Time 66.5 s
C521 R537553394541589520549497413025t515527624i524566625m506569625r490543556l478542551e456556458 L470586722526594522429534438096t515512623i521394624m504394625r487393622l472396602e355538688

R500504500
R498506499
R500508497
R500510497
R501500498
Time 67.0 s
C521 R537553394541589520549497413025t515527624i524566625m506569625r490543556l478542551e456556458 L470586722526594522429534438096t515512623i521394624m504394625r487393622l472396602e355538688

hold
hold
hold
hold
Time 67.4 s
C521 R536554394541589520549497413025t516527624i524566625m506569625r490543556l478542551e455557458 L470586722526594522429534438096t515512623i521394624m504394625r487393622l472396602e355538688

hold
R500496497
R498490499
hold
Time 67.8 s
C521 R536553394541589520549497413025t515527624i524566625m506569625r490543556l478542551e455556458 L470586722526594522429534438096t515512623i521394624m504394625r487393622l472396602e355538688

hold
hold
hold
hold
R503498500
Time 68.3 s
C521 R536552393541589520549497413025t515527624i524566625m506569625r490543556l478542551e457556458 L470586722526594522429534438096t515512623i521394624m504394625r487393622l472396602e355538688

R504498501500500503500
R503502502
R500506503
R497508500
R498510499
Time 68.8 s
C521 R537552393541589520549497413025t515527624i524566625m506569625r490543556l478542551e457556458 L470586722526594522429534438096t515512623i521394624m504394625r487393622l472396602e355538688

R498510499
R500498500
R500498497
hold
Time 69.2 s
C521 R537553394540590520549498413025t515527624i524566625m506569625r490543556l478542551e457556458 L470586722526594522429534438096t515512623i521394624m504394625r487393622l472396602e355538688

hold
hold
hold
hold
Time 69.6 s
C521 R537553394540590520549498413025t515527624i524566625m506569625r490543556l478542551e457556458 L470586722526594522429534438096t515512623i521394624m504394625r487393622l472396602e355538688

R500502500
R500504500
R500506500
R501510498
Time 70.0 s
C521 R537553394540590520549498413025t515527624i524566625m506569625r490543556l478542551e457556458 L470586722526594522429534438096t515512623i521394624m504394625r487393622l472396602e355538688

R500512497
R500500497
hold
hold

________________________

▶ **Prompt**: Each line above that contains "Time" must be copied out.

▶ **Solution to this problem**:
Time 66.5 s
Time 67.0 s
Time 67.4 s
Time 67.8 s
Time 68.3 s
Time 68.8 s
Time 69.2 s
Time 69.6 s
Time 70.0 s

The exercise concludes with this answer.